Dialysis catheter insertion was added as an inclusion criterion because delayed bleeding following insertion may be more common and this would increase the number of bleeding events for detection by the device. Assuming the rate of bleeding to be 15% based on past observations, for a 95% level of confidence and a precision of 5%, a sample size of at least 196 participants would be required.

All procedures were carried out by credentialled doctors from the Department of Renal Medicine or Interventional Radiology. All catheter insertions were carried out under direct ultrasound or fluoroscopic guidance under local anaesthesia. Local anaesthesia was also applied for removal of tunnelled catheters but no anaesthesia is required for removal of non-tunnelled catheters. The gauge of the catheters used was 11.5 Fr for non-tunnelled catheters and 14.5 Fr for tunnelled catheters.

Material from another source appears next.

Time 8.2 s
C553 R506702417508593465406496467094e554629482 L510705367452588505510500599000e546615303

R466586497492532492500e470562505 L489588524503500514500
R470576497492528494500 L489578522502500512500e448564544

The procedurist would secure haemostasis following the procedure and apply a bandage. Two types of bandages were used according to procedurists’ preference—a cotton gauze overlaid with a transparent polyurethane dressing (Tagaderm, 3 M Health Care, Minnesota, USA) or an absorbent, self-adhesive dressing (Mepore, Molnlycke Health Care AB, Gothenburg, Sweden). The investigators would then place the device over the dressing and secure it in place with another layer of transparent polyurethane dressing. The device was then left in-situ for at least 6 h. The device must be charged before each use—a green LED indicates that the device is charged while a red light indicates inadequate battery levels.

Throughout the observation period, routine monitoring and inspection for bleeding by the nurse-in-charge would continue as per hospital clinical protocol—15-min intervals in the first hour, 30-min intervals in the second hour and hourly from the third to sixth hour. Upon removal of the device, the bandage was inspected for visible blood stains.

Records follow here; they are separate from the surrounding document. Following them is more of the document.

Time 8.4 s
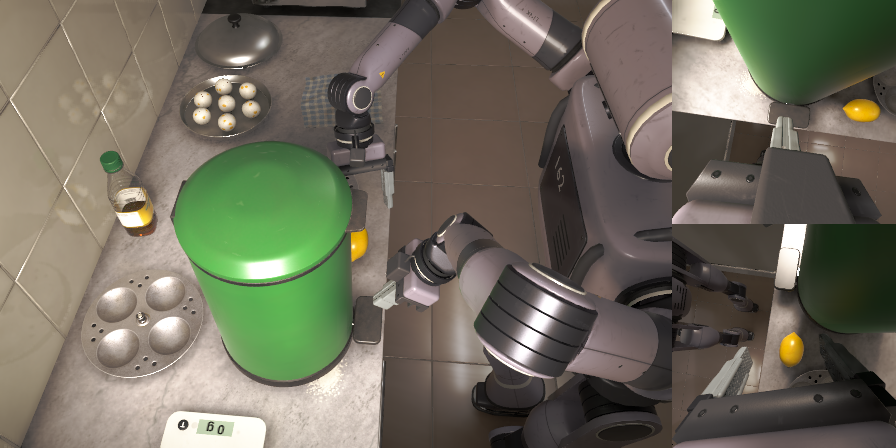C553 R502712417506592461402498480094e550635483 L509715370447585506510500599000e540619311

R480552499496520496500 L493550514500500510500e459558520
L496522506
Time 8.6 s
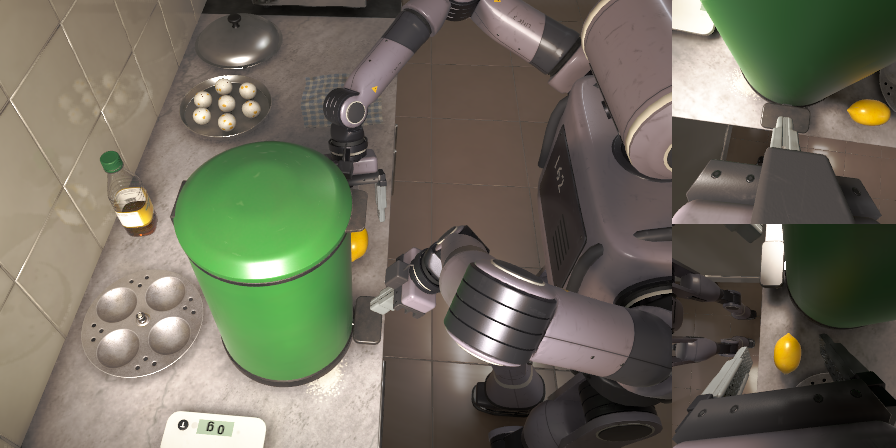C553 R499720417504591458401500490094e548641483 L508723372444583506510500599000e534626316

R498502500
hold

Alarms triggered or bleeding episodes were documented in a case report form. A false positive was defined as an alarm triggered with no fresh blood stains on the bandage on visual inspection. A false negative was defined as a failure to trigger an alarm when blood stains were found to be present in the bandage, regardless of size or intensity of stains.

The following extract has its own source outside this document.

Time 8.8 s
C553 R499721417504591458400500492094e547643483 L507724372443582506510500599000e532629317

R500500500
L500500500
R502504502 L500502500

Baseline demographic data and relevant laboratory indices of coagulation profile and renal function were collected. Continuous data were represented by median (interquartile range). Frequency of discrete events were expressed as number of events and percentage. From the bleeding incidences and device alarm activation rates, the sensitivity and specificity of the device for detection of true bleeding were calculated. Data was processed using IBM SPSS Statistics version 20 (IBM Corporation, Armonk, New York, USA).

The manuscript was prepared according to STROBE reporting guidelines20.